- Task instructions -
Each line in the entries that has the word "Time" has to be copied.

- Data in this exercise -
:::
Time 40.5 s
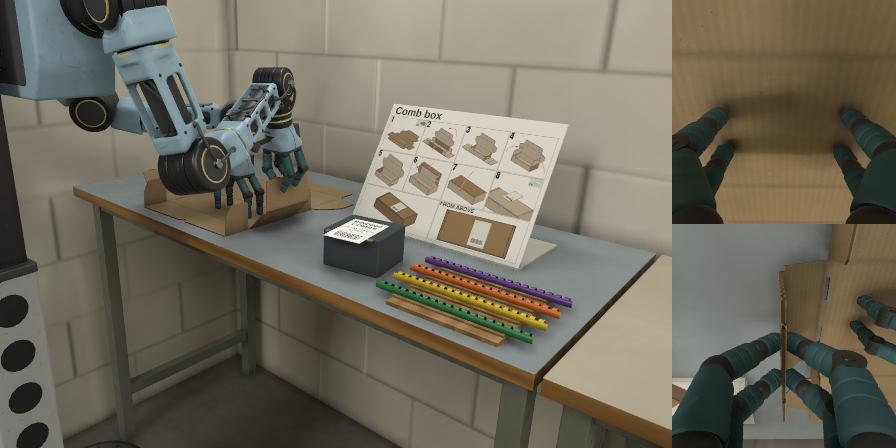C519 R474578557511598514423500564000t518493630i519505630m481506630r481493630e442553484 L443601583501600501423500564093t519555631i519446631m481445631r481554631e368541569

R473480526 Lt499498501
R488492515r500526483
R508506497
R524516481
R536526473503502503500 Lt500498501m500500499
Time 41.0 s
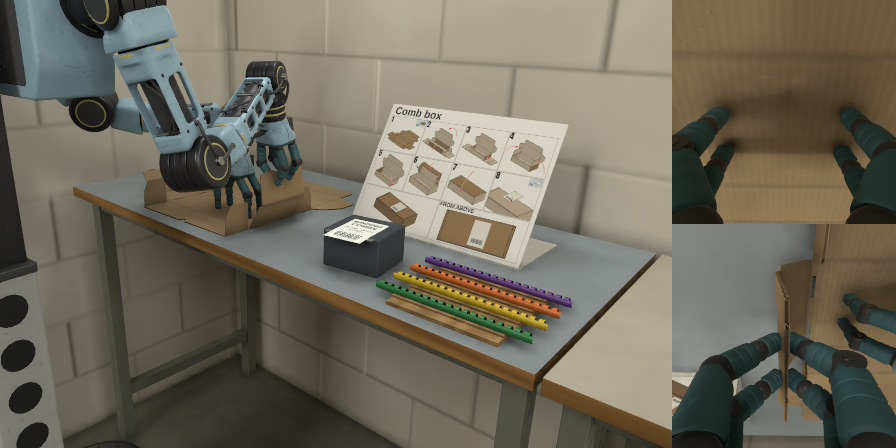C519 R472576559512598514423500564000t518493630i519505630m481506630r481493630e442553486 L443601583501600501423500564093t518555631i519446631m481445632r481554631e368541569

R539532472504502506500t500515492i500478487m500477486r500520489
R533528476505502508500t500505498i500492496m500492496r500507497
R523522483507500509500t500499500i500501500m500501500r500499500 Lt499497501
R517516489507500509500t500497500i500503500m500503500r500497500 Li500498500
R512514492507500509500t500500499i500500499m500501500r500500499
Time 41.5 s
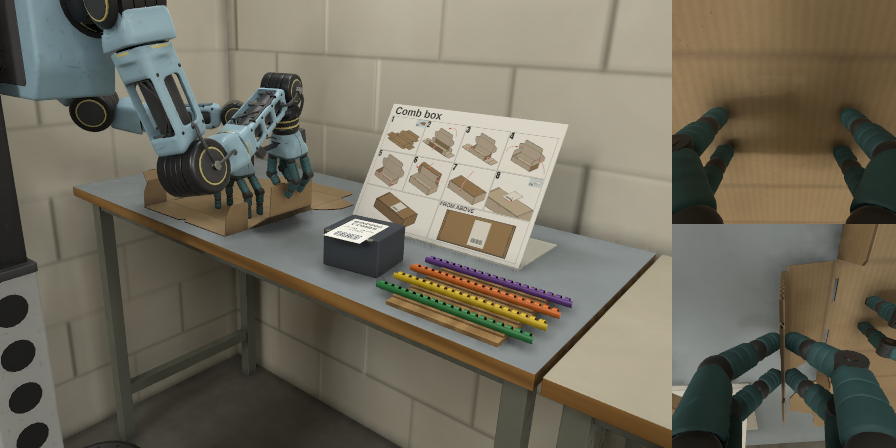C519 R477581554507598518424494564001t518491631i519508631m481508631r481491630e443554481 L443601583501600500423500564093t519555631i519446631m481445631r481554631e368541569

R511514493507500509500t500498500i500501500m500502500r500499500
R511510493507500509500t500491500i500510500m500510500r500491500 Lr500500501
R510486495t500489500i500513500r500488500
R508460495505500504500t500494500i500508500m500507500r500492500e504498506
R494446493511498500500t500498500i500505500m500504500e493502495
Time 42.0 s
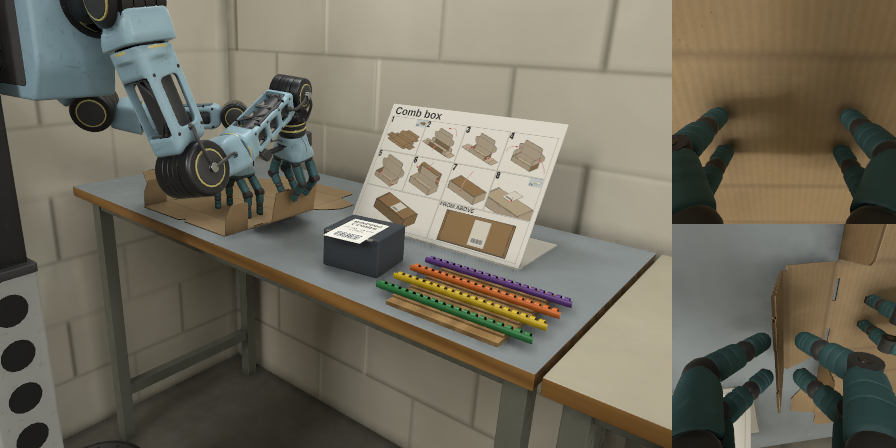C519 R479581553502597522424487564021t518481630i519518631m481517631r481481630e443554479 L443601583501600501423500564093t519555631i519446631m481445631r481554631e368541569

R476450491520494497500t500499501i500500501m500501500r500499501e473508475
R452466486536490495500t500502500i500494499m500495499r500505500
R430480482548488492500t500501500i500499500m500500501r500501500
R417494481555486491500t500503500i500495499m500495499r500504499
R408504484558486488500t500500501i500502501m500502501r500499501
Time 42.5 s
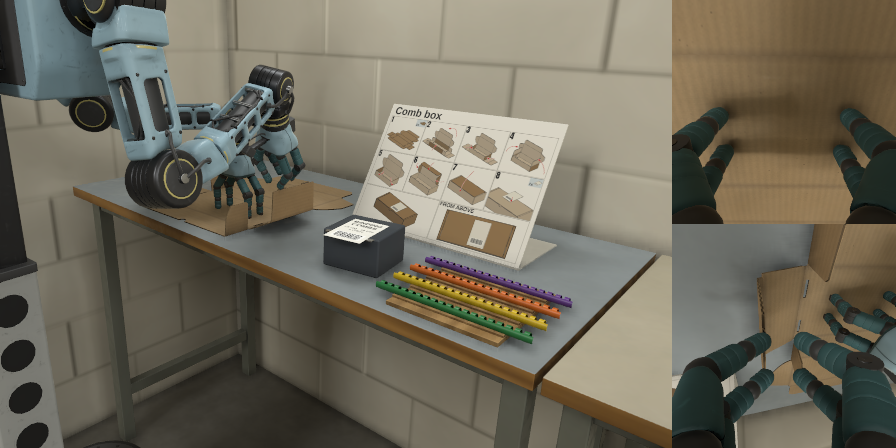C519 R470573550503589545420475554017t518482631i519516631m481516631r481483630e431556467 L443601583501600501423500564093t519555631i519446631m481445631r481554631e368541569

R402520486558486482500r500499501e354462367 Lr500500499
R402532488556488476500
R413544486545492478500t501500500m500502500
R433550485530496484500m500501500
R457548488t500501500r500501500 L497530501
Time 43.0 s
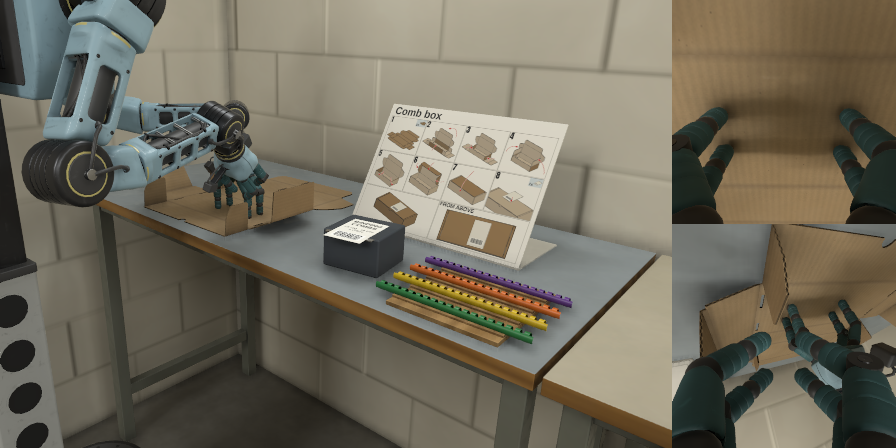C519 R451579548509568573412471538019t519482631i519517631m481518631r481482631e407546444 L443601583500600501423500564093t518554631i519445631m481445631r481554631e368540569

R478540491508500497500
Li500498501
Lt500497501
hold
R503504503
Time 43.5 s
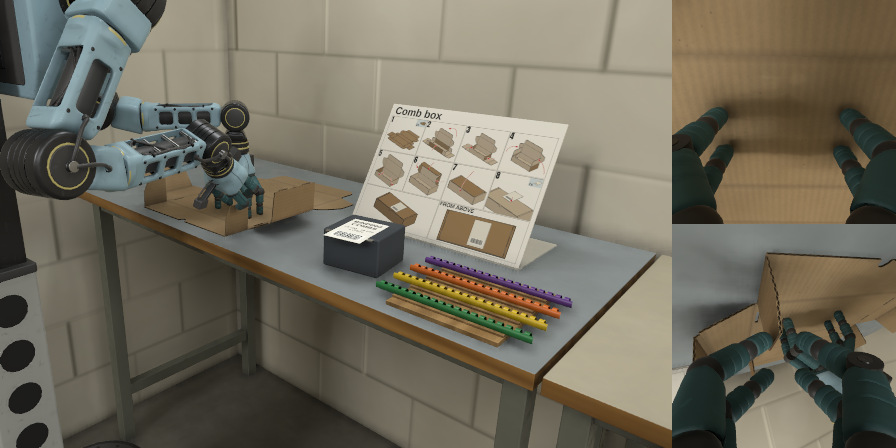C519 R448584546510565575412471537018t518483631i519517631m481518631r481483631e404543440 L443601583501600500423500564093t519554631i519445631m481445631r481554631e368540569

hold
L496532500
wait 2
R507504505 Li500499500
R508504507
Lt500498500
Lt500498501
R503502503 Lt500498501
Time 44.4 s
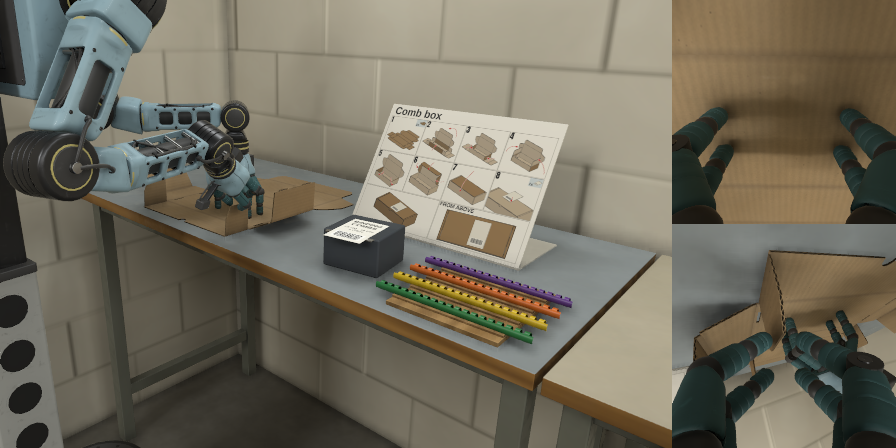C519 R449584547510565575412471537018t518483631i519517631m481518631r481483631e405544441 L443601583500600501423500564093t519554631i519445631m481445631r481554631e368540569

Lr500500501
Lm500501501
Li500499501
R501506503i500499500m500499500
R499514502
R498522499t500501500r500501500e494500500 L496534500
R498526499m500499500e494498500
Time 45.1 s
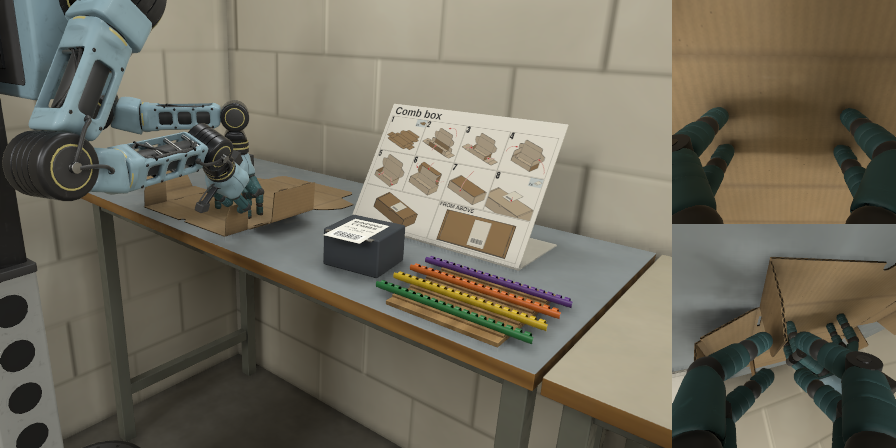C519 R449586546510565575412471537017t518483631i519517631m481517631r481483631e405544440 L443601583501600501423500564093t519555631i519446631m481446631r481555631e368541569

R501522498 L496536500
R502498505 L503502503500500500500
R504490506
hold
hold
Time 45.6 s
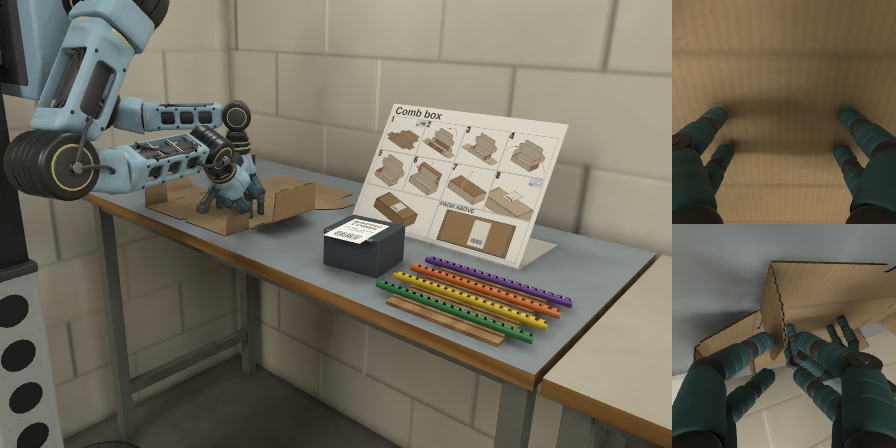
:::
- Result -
Time 40.5 s
Time 41.0 s
Time 41.5 s
Time 42.0 s
Time 42.5 s
Time 43.0 s
Time 43.5 s
Time 44.4 s
Time 45.1 s
Time 45.6 s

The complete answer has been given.